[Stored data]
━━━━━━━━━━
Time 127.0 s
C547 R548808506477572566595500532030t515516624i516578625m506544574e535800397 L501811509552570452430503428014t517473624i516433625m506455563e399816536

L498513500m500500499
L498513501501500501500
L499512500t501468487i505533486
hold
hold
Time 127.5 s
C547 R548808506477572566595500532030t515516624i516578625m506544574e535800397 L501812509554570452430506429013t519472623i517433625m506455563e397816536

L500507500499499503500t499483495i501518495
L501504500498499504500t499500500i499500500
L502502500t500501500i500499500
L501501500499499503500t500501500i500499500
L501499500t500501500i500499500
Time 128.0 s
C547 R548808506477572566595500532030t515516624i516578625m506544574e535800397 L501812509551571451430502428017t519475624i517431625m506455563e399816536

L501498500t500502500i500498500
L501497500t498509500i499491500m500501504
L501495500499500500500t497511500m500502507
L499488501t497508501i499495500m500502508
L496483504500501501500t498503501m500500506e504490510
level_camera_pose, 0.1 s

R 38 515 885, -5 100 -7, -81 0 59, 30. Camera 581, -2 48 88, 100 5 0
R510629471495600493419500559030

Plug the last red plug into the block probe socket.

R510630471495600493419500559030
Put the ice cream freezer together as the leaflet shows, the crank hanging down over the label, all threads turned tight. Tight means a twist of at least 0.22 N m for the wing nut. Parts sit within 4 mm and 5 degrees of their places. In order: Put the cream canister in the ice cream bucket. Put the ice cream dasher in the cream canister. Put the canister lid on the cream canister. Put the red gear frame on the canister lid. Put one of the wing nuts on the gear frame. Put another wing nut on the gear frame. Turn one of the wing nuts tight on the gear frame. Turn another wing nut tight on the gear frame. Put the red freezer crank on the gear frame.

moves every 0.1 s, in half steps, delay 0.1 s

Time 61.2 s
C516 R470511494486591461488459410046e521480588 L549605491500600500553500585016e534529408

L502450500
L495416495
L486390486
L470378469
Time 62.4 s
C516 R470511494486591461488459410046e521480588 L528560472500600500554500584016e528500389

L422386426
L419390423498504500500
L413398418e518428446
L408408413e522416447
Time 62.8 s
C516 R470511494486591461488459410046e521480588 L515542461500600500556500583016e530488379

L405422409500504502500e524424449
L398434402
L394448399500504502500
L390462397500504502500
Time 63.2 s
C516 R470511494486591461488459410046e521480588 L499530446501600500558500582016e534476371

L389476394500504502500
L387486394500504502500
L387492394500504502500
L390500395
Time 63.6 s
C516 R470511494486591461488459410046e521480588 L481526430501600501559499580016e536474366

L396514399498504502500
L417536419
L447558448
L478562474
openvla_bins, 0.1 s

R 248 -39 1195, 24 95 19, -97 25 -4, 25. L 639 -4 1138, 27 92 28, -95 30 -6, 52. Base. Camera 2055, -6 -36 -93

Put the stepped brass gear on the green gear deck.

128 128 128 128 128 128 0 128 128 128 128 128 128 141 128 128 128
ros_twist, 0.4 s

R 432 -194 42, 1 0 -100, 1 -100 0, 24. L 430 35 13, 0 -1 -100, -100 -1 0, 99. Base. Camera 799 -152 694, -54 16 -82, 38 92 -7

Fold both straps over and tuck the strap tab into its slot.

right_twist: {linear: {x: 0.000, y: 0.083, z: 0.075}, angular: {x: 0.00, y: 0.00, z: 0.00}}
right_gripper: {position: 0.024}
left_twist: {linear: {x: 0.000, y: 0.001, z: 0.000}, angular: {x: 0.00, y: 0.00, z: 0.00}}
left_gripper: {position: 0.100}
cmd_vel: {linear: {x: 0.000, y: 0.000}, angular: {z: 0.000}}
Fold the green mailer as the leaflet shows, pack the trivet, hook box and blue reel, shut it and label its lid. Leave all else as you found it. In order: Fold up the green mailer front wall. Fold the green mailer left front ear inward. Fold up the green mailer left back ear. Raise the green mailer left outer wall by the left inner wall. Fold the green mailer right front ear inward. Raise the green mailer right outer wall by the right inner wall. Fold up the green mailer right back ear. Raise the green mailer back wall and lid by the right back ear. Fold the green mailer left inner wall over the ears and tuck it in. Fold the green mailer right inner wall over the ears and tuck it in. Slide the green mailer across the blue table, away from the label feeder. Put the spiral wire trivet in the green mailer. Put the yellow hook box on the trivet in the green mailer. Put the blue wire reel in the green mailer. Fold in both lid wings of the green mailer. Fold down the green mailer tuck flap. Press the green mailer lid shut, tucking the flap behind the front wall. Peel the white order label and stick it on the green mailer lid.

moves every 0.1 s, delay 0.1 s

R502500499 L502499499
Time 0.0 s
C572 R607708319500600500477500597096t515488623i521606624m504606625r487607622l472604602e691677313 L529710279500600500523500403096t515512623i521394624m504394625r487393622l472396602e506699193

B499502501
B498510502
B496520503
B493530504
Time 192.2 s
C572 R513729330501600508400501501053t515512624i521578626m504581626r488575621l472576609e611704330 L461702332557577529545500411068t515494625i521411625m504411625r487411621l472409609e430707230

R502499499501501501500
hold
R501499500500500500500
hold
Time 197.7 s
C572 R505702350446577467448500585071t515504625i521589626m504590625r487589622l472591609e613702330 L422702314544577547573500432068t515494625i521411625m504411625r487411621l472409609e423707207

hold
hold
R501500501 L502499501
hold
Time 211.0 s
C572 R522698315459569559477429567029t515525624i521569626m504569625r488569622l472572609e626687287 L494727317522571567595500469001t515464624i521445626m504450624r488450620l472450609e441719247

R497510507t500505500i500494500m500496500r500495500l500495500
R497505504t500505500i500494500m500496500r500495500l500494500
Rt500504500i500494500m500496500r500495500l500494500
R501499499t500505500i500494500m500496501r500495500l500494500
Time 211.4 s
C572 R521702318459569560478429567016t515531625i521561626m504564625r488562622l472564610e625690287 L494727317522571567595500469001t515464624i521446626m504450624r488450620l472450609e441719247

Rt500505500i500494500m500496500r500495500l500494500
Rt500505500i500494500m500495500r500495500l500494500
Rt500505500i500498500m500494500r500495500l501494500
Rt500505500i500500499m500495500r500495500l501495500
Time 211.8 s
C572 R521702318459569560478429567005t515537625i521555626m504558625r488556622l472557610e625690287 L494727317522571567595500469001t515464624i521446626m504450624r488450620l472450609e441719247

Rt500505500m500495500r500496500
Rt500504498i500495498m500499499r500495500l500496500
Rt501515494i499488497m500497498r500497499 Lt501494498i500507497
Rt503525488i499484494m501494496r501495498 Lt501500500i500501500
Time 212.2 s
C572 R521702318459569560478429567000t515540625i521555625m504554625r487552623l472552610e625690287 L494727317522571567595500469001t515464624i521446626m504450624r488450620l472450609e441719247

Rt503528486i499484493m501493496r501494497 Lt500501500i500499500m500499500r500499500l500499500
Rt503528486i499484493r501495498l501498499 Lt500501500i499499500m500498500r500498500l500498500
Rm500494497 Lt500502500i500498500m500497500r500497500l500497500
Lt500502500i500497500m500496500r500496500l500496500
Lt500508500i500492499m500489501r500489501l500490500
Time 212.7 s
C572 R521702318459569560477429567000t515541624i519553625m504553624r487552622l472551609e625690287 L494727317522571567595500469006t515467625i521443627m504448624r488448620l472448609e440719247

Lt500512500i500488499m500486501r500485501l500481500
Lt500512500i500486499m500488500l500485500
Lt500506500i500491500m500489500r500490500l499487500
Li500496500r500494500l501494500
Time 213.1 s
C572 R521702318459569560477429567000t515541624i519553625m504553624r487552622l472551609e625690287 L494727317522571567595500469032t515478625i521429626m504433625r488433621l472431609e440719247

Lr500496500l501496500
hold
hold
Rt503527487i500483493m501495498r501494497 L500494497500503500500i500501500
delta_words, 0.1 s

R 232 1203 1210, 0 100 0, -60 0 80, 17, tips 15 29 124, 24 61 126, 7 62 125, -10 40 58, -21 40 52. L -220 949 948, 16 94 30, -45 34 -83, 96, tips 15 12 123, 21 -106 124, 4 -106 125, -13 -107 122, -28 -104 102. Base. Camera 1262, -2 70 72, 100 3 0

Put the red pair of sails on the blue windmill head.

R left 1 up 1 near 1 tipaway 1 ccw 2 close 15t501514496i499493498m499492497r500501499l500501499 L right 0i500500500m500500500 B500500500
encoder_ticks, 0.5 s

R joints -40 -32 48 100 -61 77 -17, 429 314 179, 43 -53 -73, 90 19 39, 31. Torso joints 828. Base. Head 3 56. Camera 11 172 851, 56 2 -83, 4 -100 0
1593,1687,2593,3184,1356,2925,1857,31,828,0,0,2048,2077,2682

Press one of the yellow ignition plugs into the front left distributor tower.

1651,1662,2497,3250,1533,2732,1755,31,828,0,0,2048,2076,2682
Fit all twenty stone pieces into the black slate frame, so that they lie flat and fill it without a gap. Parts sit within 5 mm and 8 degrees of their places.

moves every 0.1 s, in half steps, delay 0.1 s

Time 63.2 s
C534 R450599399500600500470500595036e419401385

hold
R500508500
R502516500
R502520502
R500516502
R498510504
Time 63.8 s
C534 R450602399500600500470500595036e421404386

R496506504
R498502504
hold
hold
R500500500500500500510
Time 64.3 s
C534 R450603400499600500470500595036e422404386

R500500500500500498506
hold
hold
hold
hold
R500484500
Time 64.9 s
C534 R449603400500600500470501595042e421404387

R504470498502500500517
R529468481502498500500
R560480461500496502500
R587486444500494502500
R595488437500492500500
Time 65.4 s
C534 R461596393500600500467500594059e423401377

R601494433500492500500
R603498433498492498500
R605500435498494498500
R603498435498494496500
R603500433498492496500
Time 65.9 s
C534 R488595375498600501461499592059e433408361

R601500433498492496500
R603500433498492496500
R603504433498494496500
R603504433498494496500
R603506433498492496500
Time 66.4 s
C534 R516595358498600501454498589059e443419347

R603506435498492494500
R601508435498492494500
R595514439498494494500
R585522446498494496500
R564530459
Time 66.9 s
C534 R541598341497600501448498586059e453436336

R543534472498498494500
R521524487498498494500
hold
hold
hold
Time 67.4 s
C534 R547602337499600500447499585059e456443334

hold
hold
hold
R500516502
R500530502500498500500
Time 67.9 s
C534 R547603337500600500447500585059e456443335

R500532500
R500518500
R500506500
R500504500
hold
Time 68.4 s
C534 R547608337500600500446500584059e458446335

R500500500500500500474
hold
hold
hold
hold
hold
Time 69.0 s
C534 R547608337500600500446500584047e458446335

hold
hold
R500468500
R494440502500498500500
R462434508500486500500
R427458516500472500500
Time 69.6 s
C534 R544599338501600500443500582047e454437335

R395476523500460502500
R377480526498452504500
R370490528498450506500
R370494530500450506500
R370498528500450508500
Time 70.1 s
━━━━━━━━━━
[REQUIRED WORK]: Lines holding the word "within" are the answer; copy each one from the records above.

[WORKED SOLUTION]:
Put the ice cream freezer together as the leaflet shows, the crank hanging down over the label, all threads turned tight. Tight means a twist of at least 0.22 N m for the wing nut. Parts sit within 4 mm and 5 degrees of their places. In order: Put the cream canister in the ice cream bucket. Put the ice cream dasher in the cream canister. Put the canister lid on the cream canister. Put the red gear frame on the canister lid. Put one of the wing nuts on the gear frame. Put another wing nut on the gear frame. Turn one of the wing nuts tight on the gear frame. Turn another wing nut tight on the gear frame. Put the red freezer crank on the gear frame.
Fit all twenty stone pieces into the black slate frame, so that they lie flat and fill it without a gap. Parts sit within 5 mm and 8 degrees of their places.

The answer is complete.